Like a lot of people, I came to the area of physiological computing via affective computing. The early work I read placed enormous emphasis on how systems may distinguish different categories of emotion, e.g. frustration vs. happiness. This is important for some applications, but most of all I was interested in user states that related to task performance, specifically those states that might precede and predict a breakdown of performance. The latter can take several forms, the quality of performance can collapse because the task is too complex to figure out or you’re too tired or too drunk etc. What really interested me was how performance collapsed when people simply gave up or ‘exhibited insufficient motivation’ as the psychological textbooks would say.
People can give up for all kinds of reasons – they may be insufficiently challenged (i.e. bored), they may be frustrated because the task is too hard, they may simply have something better to do. The prediction of motivation or task engagement seems very important to me for biocybernetic adaptation applications, such as games and educational software. Several psychology research groups have looked at this issue by studying psychophysiological changes accompanying changes in motivation and responses to increased task demand. A group led by Alan Gevins performed a number of studies where they incrementally ramped up task demand; they found that theta activity in the EEG increased in line with task demands. They noted this increase was specific to the frontal-central area of the brain.
We partially replicated one of Gevins’ studies last year and found support for changes in frontal theta. We tried to make the task very difficult so people would give up but were not completely successful (when you pay people to come to your lab, they tend to try really hard). So we did a second study, this time making the ‘impossible’ version of the task really impossible. The idea was to expose people to low, high and extremely high levels of memory load. In order to make the task impossible, we also demanded participants hit a minimum level of performance, which was modest for the low demand condition and insanely high for the extremely high demand task. We also had our participants do each task on two occasions; once with the chance to win cash incentives and once without.

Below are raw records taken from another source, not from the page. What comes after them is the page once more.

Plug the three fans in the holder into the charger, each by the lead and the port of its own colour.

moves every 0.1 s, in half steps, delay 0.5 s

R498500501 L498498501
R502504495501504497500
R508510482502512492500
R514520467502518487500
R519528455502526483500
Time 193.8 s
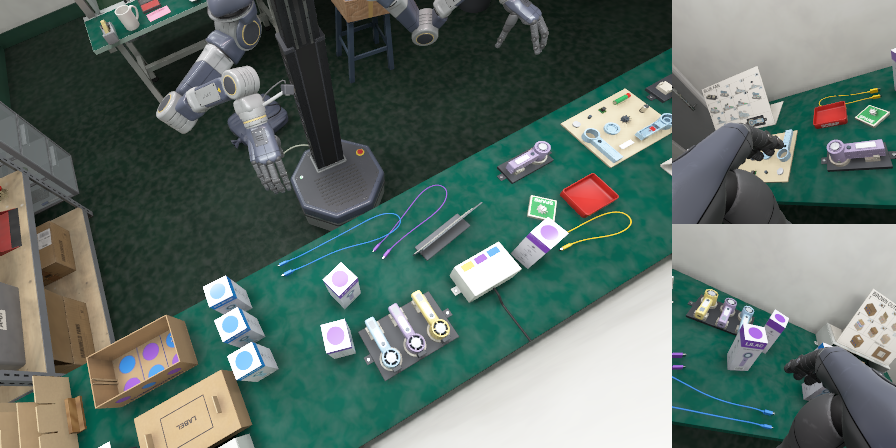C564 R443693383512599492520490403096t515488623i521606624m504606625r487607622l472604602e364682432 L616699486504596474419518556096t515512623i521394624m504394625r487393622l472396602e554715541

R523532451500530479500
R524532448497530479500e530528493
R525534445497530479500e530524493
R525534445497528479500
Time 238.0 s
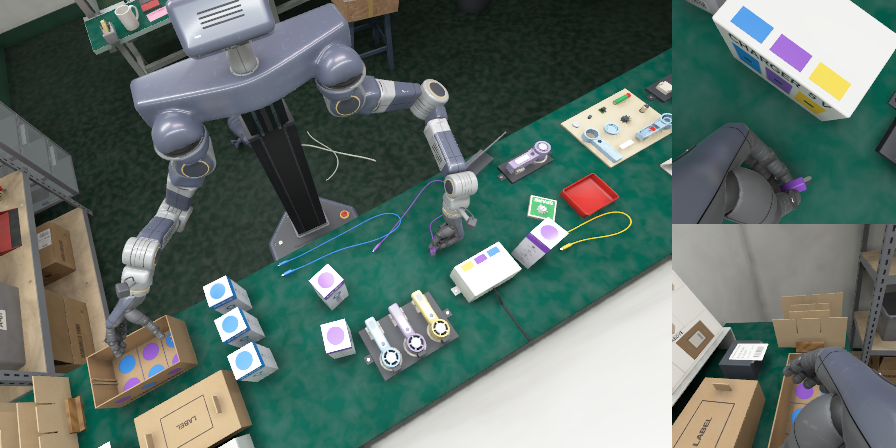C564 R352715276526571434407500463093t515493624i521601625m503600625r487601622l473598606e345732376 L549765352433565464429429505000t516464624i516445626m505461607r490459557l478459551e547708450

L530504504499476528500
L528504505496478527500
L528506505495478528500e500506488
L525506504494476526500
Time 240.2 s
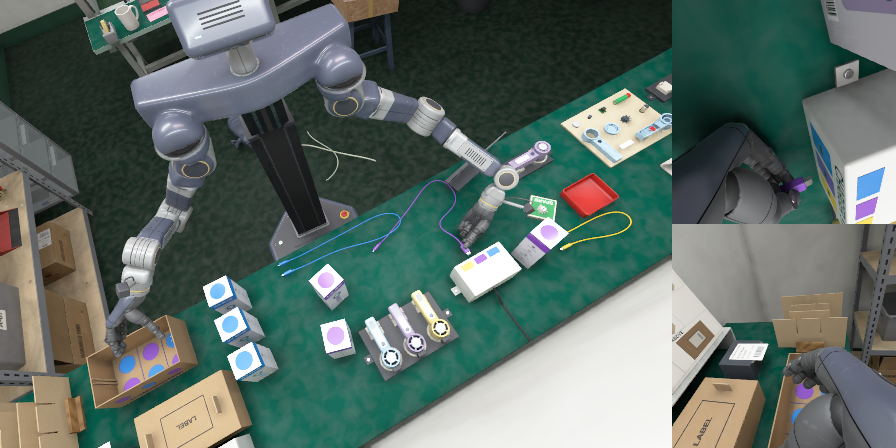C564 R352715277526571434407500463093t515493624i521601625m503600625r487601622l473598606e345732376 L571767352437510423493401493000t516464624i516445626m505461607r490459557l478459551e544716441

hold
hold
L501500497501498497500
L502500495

The results for the frontal theta are shown in the graphic below. You can clearly see the frontal-central location of the activity (nb: the more red the area, the more theta activity was present). What’s particularly interesting and especially clear in the incentive condition (top row of graphic) is that our participants reduced theta activity when they thought they didn’t have a chance. As one might suspect, task engagement includes a strong component of volition and brain activity should reflect the decision to give up and disengage from the task. We’ll be following up this work to investigate how we might use the ebb and flow of frontal theta to capture and integrate task engagement into a real-time system.
Hummm… let me be a reviewer for 5 min 🙂
From what I read in the literature, engagement and workload are often associated to the ratio of the Beta power to the Theta + Alpha power. This ratio is supposed to increase with increasing workload, which would mean that either Beta energy increases or Theta / Alpha energy decreases which is not what you obtain (even though you did not check Beta energy which might increase more than Theta). Any comments or explanation ?
My EEG knowledge is a bit hazy, so Steve will have to correct me if I’m wrong (which I probably am :)). As you may or may not know theta activity has been found to be associated with different types of mental activity (Schacter 1977) (e.g. increases with lack of attention).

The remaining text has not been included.